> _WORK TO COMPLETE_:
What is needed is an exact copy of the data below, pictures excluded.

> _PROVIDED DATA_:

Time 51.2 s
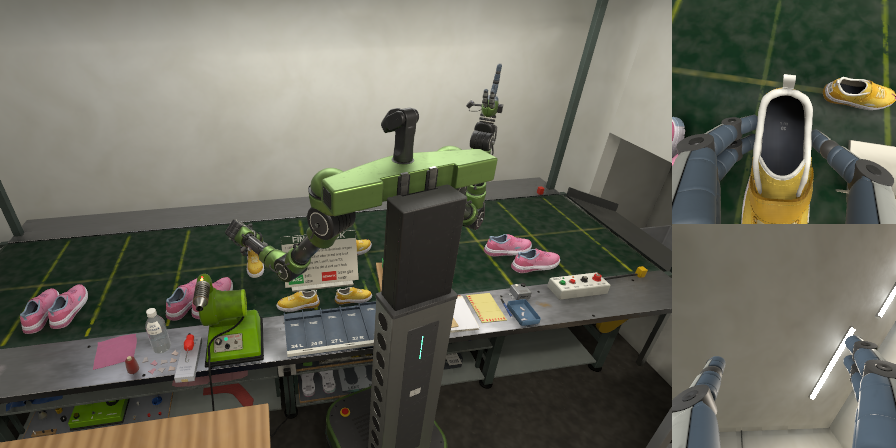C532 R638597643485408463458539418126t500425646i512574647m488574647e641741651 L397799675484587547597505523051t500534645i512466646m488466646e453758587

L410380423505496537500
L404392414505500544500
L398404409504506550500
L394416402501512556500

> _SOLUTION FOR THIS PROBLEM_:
Time 51.2 s
C532 R638597643485408463458539418126t500425646i512574647m488574647e641741651 L397799675484587547597505523051t500534645i512466646m488466646e453758587

L410380423505496537500
L404392414505500544500
L398404409504506550500
L394416402501512556500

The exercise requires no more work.